Deputy Charlie McConalogue says a number of measures contained in the Finance Bill will have a detrimental impact on farmers in the county.
He claims he Bill must be amended to reflect the changing face of Irish farming, or risk destroying viable businesses.
Deputy McConalogue commented, “The clause in the Finance Bill on agricultural relief is not only unrealistic and unworkable, it will act as a major deterrent for the new generation of farmers. Many young farmers in Donegal have to seek work outside of their farms to make ends meet. Government inaction on the beef crisis, which has seen prices plummet over the past year, has added to the financial burden on many farm families, forcing them to take on other jobs where possible to ensure a future for themselves.
“If this Bill is not amended, hundreds of part-time farmers in Donegal will be excluded from the reduced stamp duty rates. This could see many younger farmers losing out because they are hit with the high tax rates associated with taking on the farms from their parents or other relatives. The Finance Bill requires active farmers to spend more than 50% of their working time on their farms, however the changing farming landscape has made it a necessity for many farmers to also have an off-farm job to generate a sustainable income.”

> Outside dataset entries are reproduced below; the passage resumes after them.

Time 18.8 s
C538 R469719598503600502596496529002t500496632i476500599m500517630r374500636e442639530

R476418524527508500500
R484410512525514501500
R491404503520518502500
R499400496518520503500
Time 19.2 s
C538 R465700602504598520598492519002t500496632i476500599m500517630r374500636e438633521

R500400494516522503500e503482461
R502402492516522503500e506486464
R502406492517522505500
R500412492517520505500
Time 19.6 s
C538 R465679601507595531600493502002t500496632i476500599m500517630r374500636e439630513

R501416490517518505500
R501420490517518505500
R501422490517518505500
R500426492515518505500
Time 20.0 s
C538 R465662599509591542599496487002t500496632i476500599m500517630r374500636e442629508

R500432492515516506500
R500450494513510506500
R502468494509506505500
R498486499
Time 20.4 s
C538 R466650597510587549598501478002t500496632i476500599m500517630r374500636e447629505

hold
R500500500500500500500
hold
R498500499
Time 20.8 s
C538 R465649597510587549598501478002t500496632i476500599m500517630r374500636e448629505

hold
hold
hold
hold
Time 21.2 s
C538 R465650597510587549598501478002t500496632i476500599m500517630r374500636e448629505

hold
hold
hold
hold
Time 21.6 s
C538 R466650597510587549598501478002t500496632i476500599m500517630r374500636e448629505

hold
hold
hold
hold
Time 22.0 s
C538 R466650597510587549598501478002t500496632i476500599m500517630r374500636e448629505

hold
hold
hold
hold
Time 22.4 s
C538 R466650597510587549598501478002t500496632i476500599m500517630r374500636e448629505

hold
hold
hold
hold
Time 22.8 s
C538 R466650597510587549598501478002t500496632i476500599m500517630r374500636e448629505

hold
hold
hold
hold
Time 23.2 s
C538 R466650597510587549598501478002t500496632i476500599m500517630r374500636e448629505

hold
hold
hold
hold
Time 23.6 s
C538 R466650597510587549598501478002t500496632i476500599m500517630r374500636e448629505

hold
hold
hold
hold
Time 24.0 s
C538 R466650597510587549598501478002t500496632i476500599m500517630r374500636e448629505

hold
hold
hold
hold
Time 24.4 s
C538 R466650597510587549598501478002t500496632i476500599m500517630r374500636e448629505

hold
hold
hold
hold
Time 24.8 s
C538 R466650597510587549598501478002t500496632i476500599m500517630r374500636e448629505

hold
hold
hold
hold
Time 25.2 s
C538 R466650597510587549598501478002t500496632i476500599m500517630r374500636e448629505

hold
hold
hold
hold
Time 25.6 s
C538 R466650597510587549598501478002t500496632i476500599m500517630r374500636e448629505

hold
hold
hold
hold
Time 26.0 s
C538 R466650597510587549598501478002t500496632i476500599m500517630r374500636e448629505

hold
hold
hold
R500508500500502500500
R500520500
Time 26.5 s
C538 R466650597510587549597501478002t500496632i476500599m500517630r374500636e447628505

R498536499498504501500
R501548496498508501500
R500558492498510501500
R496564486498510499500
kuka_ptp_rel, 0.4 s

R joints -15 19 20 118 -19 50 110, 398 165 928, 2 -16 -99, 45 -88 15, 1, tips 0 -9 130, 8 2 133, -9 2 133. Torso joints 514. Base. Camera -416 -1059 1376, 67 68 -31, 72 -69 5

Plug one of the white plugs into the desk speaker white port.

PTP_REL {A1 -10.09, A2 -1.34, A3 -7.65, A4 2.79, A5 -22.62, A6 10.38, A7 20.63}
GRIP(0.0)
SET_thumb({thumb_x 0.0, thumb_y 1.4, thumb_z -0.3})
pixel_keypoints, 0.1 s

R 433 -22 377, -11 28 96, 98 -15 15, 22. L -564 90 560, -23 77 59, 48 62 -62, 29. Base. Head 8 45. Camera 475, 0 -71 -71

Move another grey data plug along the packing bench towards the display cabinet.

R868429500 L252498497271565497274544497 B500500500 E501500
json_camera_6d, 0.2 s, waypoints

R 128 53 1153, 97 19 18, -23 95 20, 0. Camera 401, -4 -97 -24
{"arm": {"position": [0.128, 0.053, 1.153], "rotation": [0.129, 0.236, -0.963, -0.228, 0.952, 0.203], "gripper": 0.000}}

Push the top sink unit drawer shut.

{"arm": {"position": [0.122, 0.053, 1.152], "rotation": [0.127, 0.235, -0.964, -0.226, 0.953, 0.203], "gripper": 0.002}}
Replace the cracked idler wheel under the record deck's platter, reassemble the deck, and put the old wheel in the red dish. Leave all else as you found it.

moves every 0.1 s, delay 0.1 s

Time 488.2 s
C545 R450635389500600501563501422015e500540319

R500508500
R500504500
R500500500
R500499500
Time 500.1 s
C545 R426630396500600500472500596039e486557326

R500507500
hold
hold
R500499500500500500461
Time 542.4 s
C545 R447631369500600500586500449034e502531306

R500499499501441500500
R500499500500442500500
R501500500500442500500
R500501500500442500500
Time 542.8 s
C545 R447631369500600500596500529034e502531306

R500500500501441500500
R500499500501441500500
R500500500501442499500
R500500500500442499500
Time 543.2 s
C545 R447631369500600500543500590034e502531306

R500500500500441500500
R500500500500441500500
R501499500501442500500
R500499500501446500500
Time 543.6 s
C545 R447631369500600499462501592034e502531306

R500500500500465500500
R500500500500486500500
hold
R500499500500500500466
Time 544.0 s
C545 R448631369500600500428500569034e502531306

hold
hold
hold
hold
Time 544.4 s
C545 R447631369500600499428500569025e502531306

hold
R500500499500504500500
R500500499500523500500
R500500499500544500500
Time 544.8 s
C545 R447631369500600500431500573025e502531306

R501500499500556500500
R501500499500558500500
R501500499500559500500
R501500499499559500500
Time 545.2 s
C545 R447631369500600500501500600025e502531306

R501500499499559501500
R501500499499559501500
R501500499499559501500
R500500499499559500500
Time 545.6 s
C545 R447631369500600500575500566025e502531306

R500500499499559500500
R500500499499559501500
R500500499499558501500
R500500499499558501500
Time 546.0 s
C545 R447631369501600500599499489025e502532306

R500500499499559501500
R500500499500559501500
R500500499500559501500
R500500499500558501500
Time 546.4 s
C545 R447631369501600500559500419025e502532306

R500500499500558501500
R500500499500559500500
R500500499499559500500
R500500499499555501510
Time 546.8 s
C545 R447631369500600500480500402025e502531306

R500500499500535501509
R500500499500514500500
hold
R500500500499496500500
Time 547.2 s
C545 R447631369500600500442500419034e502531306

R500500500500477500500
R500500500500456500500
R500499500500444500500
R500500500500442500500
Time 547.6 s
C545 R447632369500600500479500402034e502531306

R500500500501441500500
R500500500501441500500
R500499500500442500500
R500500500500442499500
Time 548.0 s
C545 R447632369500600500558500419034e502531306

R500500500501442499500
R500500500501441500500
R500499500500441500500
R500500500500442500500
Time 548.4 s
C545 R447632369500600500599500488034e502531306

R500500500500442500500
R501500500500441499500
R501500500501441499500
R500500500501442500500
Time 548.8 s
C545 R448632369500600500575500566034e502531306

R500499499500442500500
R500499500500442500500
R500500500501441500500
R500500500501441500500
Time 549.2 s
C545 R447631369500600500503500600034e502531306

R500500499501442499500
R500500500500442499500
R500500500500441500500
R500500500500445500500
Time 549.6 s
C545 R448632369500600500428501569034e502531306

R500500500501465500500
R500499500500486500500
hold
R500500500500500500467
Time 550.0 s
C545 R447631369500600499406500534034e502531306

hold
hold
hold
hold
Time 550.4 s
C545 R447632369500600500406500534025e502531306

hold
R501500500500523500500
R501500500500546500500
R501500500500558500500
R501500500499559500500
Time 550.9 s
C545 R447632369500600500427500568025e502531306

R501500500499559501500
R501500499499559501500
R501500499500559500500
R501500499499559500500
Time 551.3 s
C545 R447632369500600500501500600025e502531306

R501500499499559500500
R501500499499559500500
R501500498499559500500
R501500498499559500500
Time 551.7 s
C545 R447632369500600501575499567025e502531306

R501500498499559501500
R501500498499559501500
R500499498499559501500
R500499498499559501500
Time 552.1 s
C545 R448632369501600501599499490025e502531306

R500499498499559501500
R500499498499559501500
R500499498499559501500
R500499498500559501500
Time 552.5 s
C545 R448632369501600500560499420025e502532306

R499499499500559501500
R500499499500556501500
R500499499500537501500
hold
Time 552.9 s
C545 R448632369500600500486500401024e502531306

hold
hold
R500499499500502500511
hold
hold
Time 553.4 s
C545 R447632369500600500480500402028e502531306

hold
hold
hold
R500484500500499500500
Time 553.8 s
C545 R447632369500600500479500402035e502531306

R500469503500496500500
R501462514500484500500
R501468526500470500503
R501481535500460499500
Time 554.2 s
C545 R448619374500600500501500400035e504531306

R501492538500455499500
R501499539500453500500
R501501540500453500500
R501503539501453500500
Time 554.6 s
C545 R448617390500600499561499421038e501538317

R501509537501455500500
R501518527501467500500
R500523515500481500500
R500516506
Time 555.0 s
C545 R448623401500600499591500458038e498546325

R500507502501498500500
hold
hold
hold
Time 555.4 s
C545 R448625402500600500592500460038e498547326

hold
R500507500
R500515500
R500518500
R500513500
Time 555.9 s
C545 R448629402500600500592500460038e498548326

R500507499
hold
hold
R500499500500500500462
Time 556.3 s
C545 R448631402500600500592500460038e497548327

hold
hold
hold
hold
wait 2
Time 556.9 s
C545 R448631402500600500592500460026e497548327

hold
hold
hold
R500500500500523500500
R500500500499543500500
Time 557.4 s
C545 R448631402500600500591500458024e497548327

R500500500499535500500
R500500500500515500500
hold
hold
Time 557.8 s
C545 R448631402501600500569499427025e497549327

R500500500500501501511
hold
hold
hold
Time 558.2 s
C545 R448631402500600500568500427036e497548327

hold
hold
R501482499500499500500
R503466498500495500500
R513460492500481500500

He added that the Bill should discriminate against farmers who have been forced to take outside work to make ends meet.
“It is extremely important that the Finance Bill does not discriminate against genuine part-time farmers, who because of the Government’s failure to invest in agriculture and support farming communities, are forced to take on outside work to make a living.
“Fianna Fáil will be tabling an amendment to the Bill, which will protect genuine part-time farmers from excessive stamp duty payments”.